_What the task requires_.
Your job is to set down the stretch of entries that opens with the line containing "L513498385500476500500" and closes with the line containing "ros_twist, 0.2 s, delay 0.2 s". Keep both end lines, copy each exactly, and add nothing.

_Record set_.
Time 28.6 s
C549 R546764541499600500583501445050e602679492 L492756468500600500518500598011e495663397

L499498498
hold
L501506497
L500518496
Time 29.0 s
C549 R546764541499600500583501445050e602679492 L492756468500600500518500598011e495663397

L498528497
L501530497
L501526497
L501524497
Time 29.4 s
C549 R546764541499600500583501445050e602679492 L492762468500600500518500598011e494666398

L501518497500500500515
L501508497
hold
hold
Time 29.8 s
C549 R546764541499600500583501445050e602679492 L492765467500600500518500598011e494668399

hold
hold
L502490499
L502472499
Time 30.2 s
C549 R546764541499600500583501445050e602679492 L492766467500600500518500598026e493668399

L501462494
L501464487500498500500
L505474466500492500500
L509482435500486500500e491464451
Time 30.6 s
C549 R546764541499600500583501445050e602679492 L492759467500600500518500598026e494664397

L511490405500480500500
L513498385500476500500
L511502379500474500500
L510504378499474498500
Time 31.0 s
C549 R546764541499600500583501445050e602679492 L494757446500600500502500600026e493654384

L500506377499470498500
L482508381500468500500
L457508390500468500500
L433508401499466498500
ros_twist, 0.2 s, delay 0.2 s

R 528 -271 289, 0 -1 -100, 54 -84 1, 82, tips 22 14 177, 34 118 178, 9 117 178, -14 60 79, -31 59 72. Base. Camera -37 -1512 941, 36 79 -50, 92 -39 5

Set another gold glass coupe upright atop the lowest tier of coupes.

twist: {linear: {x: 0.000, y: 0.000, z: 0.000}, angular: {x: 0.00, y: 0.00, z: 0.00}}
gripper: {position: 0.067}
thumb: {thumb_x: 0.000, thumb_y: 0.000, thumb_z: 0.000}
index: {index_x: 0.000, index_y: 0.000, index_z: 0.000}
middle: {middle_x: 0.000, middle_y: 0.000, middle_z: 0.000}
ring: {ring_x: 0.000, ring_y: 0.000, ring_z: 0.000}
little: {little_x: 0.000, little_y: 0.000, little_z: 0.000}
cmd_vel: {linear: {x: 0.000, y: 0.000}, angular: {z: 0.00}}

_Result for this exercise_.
L513498385500476500500
L511502379500474500500
L510504378499474498500
Time 31.0 s
C549 R546764541499600500583501445050e602679492 L494757446500600500502500600026e493654384

L500506377499470498500
L482508381500468500500
L457508390500468500500
L433508401499466498500
ros_twist, 0.2 s, delay 0.2 s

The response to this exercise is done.